Method We are currently conducting online experiments comparing different forms of uncertainty communication (no uncertainty, a verbal statement that there is some uncertainty around the estimate, and a numerical range), on different topics (in our pilot study: UK unemployment, the number of tigers in India, and an estimate of global warming).

We are measuring people’s reaction to this communication both in terms of their feeling of uncertainty around the number, their trust in the number, and their trust in the source of the number.

We also collect demographic information about the participants including their numeracy and educational background.

Results As might be expected, the results of our first pilot experiment showed that across all topics people perceived estimates about which uncertainty was communicated as more uncertain than when no uncertainty was communicated. This effect was stronger for verbal uncertainty communication than when a numerical range was presented.

In addition, people perceived estimates about which uncertainty was communicated as less reliable and trustworthy, but mostly so for verbal uncertainty communication – the effects for numerical uncertainty communication were small.

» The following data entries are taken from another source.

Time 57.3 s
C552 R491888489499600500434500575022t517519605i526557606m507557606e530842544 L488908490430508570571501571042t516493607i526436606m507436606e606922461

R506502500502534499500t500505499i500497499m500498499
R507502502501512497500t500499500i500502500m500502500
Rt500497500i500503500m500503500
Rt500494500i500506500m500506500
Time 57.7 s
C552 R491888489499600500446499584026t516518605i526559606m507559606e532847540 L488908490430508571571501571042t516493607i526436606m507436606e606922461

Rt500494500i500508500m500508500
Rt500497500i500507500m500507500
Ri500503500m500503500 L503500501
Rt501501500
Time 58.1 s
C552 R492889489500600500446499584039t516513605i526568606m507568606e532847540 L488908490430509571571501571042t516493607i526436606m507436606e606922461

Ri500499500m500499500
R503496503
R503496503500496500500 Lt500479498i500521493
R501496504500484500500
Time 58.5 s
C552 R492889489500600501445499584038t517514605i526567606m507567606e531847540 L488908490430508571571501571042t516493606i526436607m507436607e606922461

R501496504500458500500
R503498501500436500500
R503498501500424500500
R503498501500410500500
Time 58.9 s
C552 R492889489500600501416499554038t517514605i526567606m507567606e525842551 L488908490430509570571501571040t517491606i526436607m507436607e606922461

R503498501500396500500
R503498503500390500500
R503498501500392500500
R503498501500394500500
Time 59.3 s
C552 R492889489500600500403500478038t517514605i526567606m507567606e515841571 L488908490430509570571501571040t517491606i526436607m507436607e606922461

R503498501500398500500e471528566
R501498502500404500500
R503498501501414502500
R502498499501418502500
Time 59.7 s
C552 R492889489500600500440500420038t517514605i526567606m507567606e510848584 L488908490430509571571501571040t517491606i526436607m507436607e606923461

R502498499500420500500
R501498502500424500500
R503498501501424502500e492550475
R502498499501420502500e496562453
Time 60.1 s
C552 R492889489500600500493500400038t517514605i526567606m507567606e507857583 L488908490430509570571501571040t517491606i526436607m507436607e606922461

Interestingly, the communication of uncertainty through a numerical range created no decline in trust in the source of the numbers. This indicates that people distinguish between the numbers themselves and the source in their judgments: whereas the numbers were seen as less trustworthy, in the case of numerical uncertainty communication the trustworthiness of the source was unaffected.

There were no significant moderating factors in terms of demographics or numeracy.

Conclusions Our initial pilot study results provide a first indication that communicating uncertainty does affect people’s interpretation of numbers and of the organisation or source behind it. We plan further experiments imminently testing the influence of the magnitude of uncertainty, more variations of numerical and verbal forms of communication and then also graphical formats.

After those experiments, we plan further testing in real-world settings (eg. online news websites, with patients) and with different audiences to test the generalisability of the conclusions.